10. According to NIST, whose responsibility is IT Security, (technical or management)

IT security is responsible for both technical and management personnel. Management sets the vision and responsibilities and ensures that the staff has proper technical training. The technical personnel test, implement and maintain security.

11. What is a security control?

Security controls are safeguards or countermeasures to avoid, counteract or minimize security risks.

12. Define: technical controls, management controls, and operational controls.

•Technical controls – safeguards that are incorporated into computer hardware, software, or firmware

•Management controls – focus on the stipulation of information protection policy, guidelines and standards, which are carried out through operational procedures to fulfill the organization’s goals and mission.

•Operational controls – used to correct operational deficiencies that could be exercised by potential threat‐sources.
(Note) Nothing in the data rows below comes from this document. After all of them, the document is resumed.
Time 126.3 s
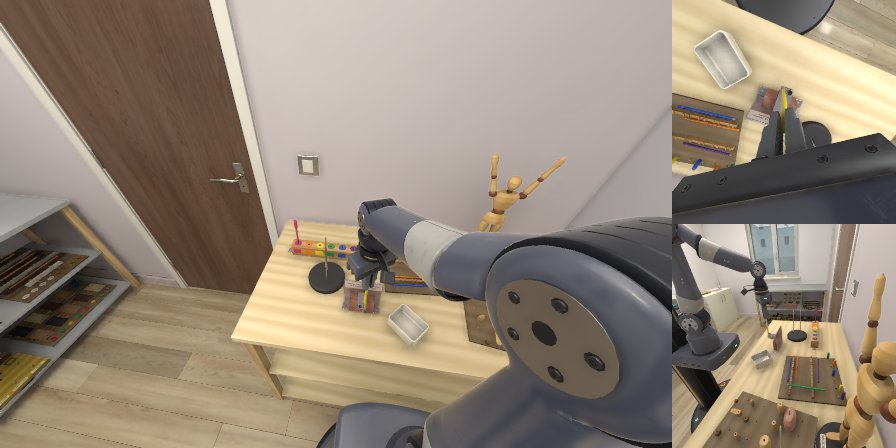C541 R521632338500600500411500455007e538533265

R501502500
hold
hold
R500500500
13. How should the adverse impact of a security event be described?

The adverse impact of a security event can be described in terms of loss or degradation of any, or a combination of any, of the following three security goals: integrity, availability and confidentiality.
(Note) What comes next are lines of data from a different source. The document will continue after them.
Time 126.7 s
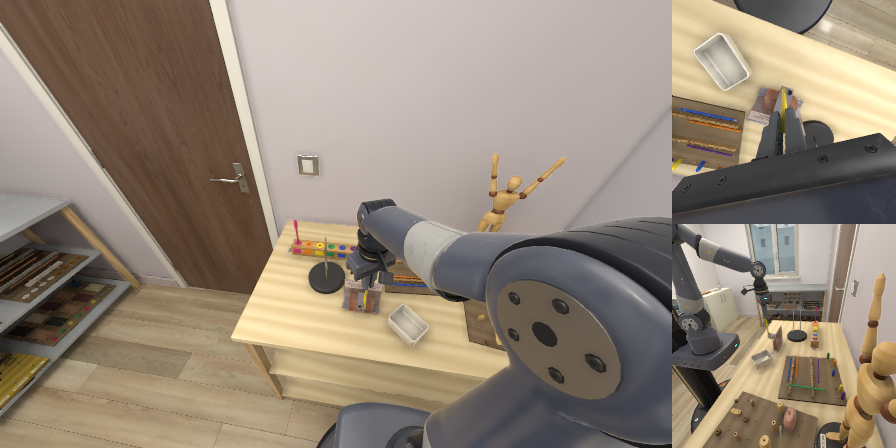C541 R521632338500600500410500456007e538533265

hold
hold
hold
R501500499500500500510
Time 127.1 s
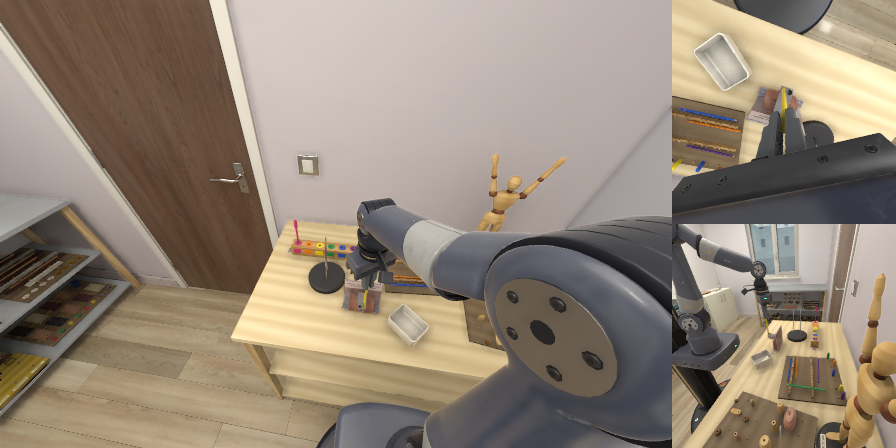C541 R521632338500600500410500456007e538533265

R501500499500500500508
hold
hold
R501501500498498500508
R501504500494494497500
14. Describe the difference between quantitative and qualitative assessment?

The qualitative impact analysis prioritizes the risks and identifies areas for immediate improvement in addressing the vulnerabilities and it does not provide specific quantifiable measurements of the magnitude of the impacts, therefore making a cost‐benefit analysis of any recommended controls difficult.

The quantitative impact analysis provides a measurement of the impacts’ magnitude, which can be used in the cost‐benefit analysis of recommended controls and depending on the numerical ranges used to express the measurement, the meaning of the quantitative impact analysis may be unclear such as loss of public confidence, loss of credibility.

15. Name and describe six risk mitigation options.

•Risk Assumption ‐ To accept the potential risk and continue operating the IT system or to implement controls to lower the risk to an acceptable level

•Risk Avoidance ‐ To avoid the risk by eliminating the risk cause and/or consequence.

•Risk Limitation ‐ To limit the risk by implementing controls that minimize the adverse impact of a threat’s exercising vulnerability.

•Risk Planning ‐ To manage risk by developing a risk mitigation plan that prioritizes, implements, and maintains controls

•Research and Acknowledgment ‐To lower the risk of loss by acknowledging the vulnerability or flaw and researching controls to correct the vulnerability

•Risk Transference ‐To transfer the risk by using other options to compensate for the loss, such as purchasing insurance

16. What is residual risk?

This is the risk remaining after the implementation of new or enhanced controls. Practically no IT system is risk free, and not all implemented controls can eliminate the risk they are intended to address or reduce the risk level to zero.

References:

NIST 800‐30 ‐ Risk Management in IT systems by Gary Stoneburner, Alice Goguen, and Alexis Feringa.